自由液体射流冲击高速旋转圆盘的耦合换热

为了研究自由液体射流冲击均匀加热高速旋转圆盘的耦合换热特性，采用数值模拟方法对比分析了固体和流体材料参数对流动及换热的影响。结果表明：不同固体材料参数对应的努塞尔数分布规律相似，同一半径位置处的努塞尔数最大相对偏差不大于10%。与径向温度分布相比，轴向温度差受固体材料导热系数变化的影响更大，铜和泡沫砖的径向最大温差仅相差3倍，而与导热系数近似呈反比的最大轴向温差相差达3 471倍。圆盘表面液膜平均径向流速和换热性能随流体黏度的增加而下降。黏度较小的氨和水对应的二次峰值换热强度较一次峰值的增加量超过了15%，黏度较高油类的二次峰值换热强度仅为一次峰值的50%～60%。射流介质采用黏度较小的水和氨时，盘面温度几乎保持不变，最大温差比小于7.86×10^-4；黏度较大的油类作为射流介质时在驻点附近的温度变化剧烈，当R/d超过2.5后，温度分布仅有小幅的波动。

Conjugate heat transfer of free liquid jet impinging on high-speed rotating disk

To study the conjugate heat transfer characteristics of a free liquid jet impinging on a uniformly heated high-speed rotating disk, the effects of solid and fluid material parameters on the flow and heat transfer were analyzed by numerical simulation. The results showed that the local Nusselt number distribution corresponding to different solid material parameters was similar, and the maximum relative deviation of the Nusselt number at the same radius position was not more than 10%. Compared with the radial temperature distribution, the axial temperature difference was more affected by the change in the thermal conductivity of the solid material. The maximum radial temperature difference between copper and foam brick was only 3 times, while the difference between the maximum axial temperature difference approximately inverse to the thermal conductivity was 3471 times.

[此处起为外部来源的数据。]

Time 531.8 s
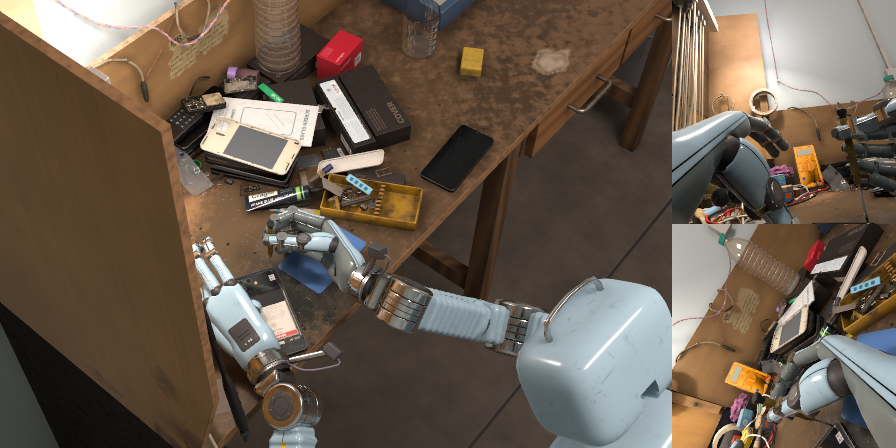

The average radial velocity and heat transfer performance of liquid film on the disk surface decreased with the increase of fluid viscosity. The secondary peak heat transfer intensity corresponding to ammonia and water with less viscosity increased by more than 15% compared with the primary peak, and the secondary peak heat transfer intensity of lubricant oil with higher viscosity was only 50%—60% of the primary peak. When water and ammonia were used as the jet medium, the surface temperature of the disk remained almost constant, and the maximum temperature difference ratio was less than 7.86×10-4. When the lubricant oil was used as the jet medium, the temperature near the stagnation point changed drastically. In the region with R/d exceeding 2.5, the temperature distribution only fluctuated slightly.